Zhang S, Gao R, Zhang G, Huang X, Li C, Le M, Zhao T
Zhongshan Ophthalmic Center, Sun Yat-sen University of Medical Sciences, Guangzhou 510060, China.
Zhonghua Yan Ke Za Zhi. 2001 May;37(3):164-6.
To explore the indication of vitrectomy for the treatment of pre-macular proliferative disease, the surgical technique, results and the prevention and treatment of complications.
Forty-one eyes of 41 cases with different kinds of macular traction or macular pucker, including 12 cases of idiopathic epimacular membrane, 10 cases of macular hole complicated with epimacular membrane and 19 cases of macular pucker after reattachment surgery (no diabetic retinopathy or retinal detachment) were treated with vitreous surgery. The issue of this operation is to find out underlying fissures (an under-bridge) or weakly adherent sites between a membrane and the retina. Using flute-needle, intraocular pick, spade and vitreoretinal forceps, we can separate and peel the proliferative membrane and the posterior cortical vitreous from the retinal surface completely.

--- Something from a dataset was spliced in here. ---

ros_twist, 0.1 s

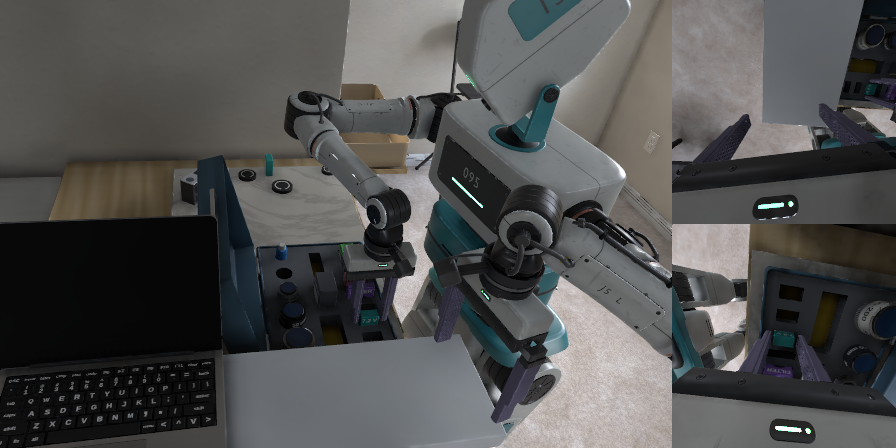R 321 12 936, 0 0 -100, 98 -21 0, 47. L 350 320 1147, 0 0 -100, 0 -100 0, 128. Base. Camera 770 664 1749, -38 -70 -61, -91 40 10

In 41 cases, epimacular membrane was peeled successfully, and the normal anatomic structure of the macula was restored. Four cases had small amount of hemorrhage in the superficial layer of the retina in and after the operation, and all the other cases did not have any complications, such as retinal tear or detachment. Thirty-eight cases obtained higher visual acuity, and in 3 cases the visual acuity maintained at their pre-operative level. Metamorphopsia was significantly improved, even disappeared. The follow-up period was 3 months to 4 years.
The therapeutic effects of vitreous surgery for treatment of various kinds of proliferative maculopathy are reliable. After the surgery, the visual acuity can be elevated, the symptoms can be ameliorated and the complications can be effectively controlled.